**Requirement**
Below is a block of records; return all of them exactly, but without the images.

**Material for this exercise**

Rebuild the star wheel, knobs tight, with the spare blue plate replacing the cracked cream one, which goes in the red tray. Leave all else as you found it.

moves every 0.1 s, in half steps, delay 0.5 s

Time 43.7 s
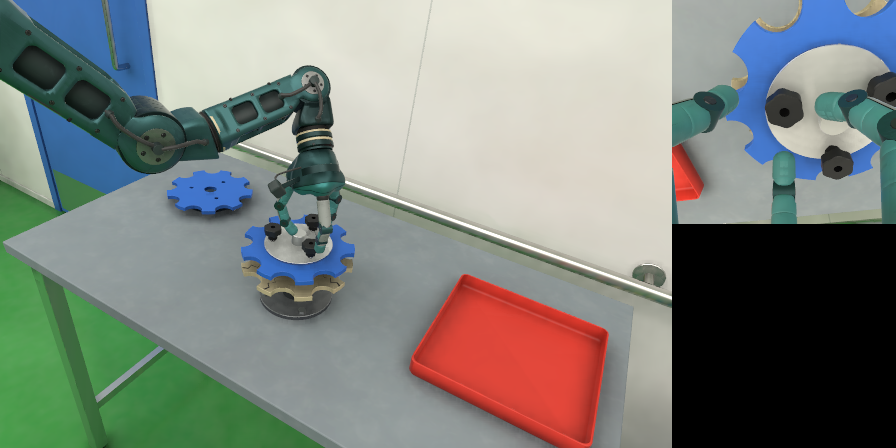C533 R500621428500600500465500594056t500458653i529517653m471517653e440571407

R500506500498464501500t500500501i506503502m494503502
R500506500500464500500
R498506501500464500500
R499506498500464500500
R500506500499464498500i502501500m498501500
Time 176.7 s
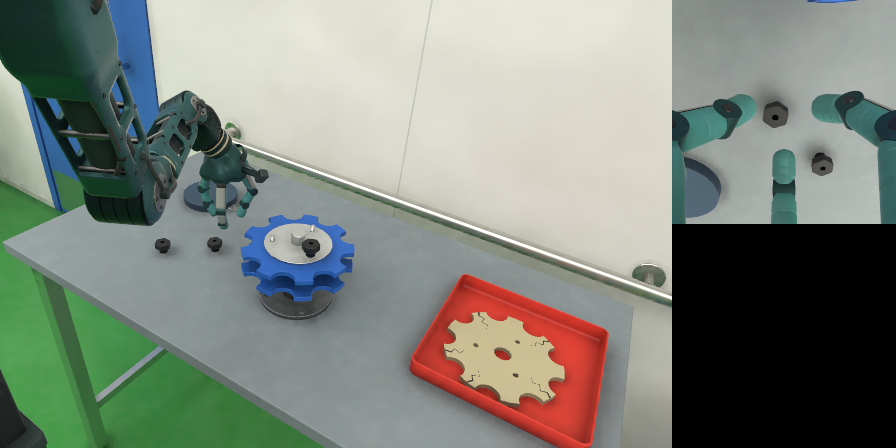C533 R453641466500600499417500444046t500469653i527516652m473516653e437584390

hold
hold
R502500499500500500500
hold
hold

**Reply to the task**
Rebuild the star wheel, knobs tight, with the spare blue plate replacing the cracked cream one, which goes in the red tray. Leave all else as you found it.

moves every 0.1 s, in half steps, delay 0.5 s

Time 43.7 s
C533 R500621428500600500465500594056t500458653i529517653m471517653e440571407

R500506500498464501500t500500501i506503502m494503502
R500506500500464500500
R498506501500464500500
R499506498500464500500
R500506500499464498500i502501500m498501500
Time 176.7 s
C533 R453641466500600499417500444046t500469653i527516652m473516653e437584390

hold
hold
R502500499500500500500
hold
hold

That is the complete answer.